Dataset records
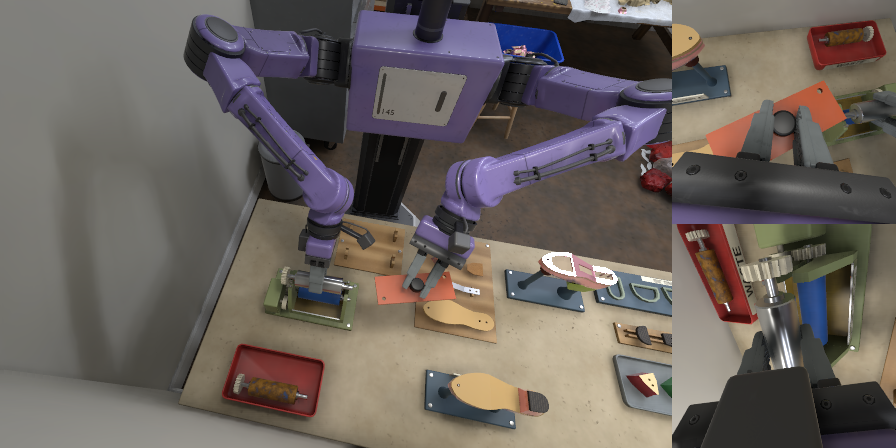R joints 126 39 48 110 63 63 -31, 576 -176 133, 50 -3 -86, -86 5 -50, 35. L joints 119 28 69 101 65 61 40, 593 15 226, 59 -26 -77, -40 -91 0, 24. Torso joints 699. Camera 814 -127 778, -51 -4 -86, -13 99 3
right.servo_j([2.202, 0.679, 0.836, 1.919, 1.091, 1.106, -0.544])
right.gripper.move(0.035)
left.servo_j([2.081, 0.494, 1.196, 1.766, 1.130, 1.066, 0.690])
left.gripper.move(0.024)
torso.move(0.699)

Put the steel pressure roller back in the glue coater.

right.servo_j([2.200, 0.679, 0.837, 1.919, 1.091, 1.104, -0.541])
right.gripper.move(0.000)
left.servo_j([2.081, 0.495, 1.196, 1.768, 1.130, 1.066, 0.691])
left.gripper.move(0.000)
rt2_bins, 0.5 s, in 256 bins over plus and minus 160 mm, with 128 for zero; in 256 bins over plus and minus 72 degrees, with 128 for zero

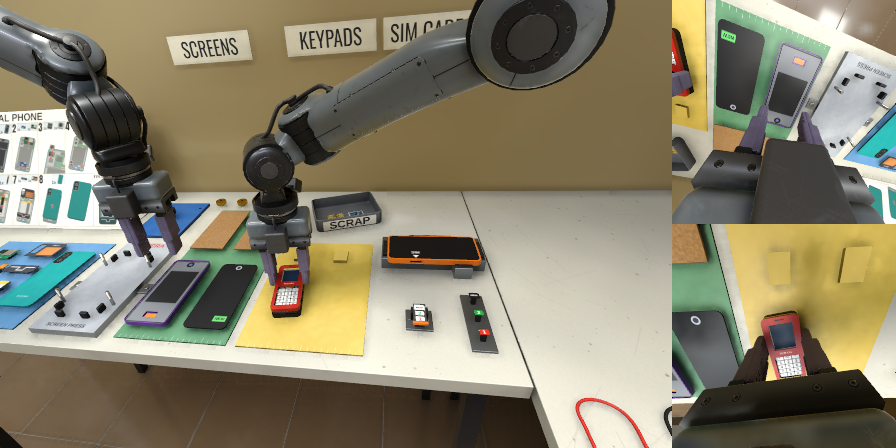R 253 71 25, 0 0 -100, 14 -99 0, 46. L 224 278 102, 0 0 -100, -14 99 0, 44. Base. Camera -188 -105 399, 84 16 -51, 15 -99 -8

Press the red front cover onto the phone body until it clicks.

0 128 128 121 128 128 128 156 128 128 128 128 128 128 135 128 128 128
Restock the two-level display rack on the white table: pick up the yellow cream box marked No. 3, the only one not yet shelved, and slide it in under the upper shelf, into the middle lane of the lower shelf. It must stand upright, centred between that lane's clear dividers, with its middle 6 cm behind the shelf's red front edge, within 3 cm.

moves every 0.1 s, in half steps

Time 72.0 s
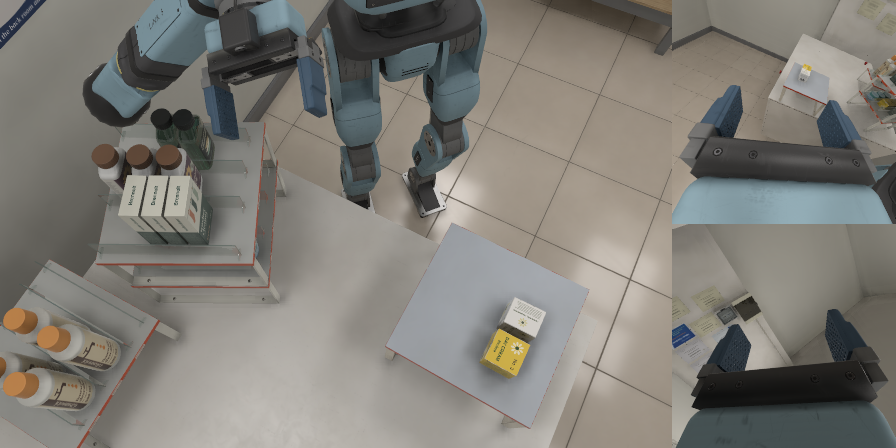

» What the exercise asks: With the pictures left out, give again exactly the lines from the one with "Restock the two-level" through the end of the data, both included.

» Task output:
Restock the two-level display rack on the white table: pick up the yellow cream box marked No. 3, the only one not yet shelved, and slide it in under the upper shelf, into the middle lane of the lower shelf. It must stand upright, centred between that lane's clear dividers, with its middle 6 cm behind the shelf's red front edge, within 3 cm.

moves every 0.1 s, in half steps

Time 72.0 s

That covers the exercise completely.